第18章 水竜の娘の過去と始まり
《とにかく、これからはオレがてめーの親代わりになってやる。文句は言わせねーぞ》
『……』
《返事》
『っは、はい。水竜様の言う事に文句なんて…』
私が慌てて取り繕おうとすると、水竜は面倒くさそうにまた頭を振った。
《その“水竜様”ってのやめろ。名前でいい》
『名前…?』
_うみおう?
そう呟くと彼は焦れったそうに髭を靡かせた後、目を逸らしながら名乗った。
《“リヴァイアサン”だ。大概のヤツらは“リーヴァ”って呼んでる》
そう言うと彼は自分の住処の方へと引っ込んでしまった。
私はただ一人、貝のベッドに取り残された。とにかく頭を整理していると、さっきまで戯れていた小魚達が寄ってくる。

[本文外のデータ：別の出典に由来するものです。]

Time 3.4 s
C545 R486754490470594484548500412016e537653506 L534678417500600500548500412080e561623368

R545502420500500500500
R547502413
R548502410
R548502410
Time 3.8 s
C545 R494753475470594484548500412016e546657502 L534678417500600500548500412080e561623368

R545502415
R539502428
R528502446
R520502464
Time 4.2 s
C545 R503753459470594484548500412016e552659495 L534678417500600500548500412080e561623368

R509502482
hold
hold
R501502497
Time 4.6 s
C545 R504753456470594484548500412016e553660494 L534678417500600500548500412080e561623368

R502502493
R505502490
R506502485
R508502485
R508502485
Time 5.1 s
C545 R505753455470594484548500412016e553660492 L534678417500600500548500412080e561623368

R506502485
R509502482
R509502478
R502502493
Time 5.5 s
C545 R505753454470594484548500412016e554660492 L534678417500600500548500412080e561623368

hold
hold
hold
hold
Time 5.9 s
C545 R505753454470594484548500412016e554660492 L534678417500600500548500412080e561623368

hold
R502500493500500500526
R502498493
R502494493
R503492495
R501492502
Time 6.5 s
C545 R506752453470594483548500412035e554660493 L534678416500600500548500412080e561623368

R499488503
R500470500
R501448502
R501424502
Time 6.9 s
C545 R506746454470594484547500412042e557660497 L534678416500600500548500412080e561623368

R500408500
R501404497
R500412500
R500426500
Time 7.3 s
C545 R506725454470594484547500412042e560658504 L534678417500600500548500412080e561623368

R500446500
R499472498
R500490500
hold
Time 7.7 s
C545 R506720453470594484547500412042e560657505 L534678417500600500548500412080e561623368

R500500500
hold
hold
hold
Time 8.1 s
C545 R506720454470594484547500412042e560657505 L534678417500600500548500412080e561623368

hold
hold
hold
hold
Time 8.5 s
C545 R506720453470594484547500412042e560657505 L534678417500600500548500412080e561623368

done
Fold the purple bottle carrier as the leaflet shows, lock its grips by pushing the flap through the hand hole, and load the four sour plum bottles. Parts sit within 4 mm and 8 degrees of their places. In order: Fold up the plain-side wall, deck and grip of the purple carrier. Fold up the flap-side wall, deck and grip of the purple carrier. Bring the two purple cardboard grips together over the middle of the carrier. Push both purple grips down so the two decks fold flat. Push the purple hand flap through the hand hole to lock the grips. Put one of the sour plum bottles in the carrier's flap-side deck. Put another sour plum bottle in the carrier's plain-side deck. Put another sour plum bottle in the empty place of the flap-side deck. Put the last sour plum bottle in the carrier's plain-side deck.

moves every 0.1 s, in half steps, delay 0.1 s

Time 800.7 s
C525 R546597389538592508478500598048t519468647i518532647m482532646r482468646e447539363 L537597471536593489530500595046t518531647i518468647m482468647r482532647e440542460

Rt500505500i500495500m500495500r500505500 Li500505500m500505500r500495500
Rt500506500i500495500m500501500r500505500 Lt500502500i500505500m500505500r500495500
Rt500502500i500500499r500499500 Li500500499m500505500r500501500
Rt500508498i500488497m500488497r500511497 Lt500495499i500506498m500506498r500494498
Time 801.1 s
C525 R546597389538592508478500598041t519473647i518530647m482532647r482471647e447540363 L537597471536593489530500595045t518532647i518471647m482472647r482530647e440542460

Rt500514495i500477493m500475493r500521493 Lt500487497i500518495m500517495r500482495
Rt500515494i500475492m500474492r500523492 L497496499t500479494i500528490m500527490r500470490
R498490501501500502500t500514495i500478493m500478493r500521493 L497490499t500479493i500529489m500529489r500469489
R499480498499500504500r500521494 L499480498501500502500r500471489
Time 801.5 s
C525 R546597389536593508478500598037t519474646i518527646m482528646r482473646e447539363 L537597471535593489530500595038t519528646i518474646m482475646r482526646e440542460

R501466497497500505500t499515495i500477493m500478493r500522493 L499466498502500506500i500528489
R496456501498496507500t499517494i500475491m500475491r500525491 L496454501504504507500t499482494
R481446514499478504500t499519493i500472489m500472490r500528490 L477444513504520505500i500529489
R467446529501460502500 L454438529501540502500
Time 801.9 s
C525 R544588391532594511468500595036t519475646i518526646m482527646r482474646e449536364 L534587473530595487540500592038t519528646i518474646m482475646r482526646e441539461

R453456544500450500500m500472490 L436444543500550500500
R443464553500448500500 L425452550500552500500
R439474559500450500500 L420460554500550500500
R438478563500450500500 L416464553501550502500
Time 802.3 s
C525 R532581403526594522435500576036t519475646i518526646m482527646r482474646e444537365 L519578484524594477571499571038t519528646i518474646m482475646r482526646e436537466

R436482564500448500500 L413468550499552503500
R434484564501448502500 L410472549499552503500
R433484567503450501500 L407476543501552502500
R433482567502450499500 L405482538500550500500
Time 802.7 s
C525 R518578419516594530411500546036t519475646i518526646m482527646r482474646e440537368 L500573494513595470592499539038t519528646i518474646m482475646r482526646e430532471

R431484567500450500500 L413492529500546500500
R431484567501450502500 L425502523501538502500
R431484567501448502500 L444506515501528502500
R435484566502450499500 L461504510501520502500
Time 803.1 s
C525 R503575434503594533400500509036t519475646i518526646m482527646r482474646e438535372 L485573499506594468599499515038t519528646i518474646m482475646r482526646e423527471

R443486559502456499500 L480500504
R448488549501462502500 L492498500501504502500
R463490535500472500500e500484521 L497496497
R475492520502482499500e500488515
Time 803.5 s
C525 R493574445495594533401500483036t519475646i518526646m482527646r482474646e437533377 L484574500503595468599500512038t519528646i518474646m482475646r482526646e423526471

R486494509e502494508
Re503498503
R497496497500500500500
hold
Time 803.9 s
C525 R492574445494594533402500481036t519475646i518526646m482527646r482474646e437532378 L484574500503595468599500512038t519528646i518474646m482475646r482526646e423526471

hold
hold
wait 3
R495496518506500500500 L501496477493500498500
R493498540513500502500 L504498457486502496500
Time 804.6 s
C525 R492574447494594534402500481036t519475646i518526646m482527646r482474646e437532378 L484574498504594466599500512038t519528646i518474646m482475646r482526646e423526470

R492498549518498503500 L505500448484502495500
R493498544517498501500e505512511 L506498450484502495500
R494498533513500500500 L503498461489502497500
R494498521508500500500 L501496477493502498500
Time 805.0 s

その子達を適当に遊ばせつつ、私はこれからの事を考えた。
私は一族の長である父から捨てられていた。その事を母や城の人達は知っていたのだろうか。今はもう知る術が無い。
コブラはあの後どうなったのだろう。故意的になのかは確信がつかないが、私を捕らえて連れていくという任務を果たさなかったせいで、お咎めを受けていないだろうか。
今は彼の無事を祈る他ない。これからは蓬莱の娘ではなく…
『水竜の娘、か』
案外悪くないかもしれない。リーヴァなら、良い父親になってくれるだろう。
私は貝のベッドへ深く沈み込み、微睡みの中へ意識を飛ばした。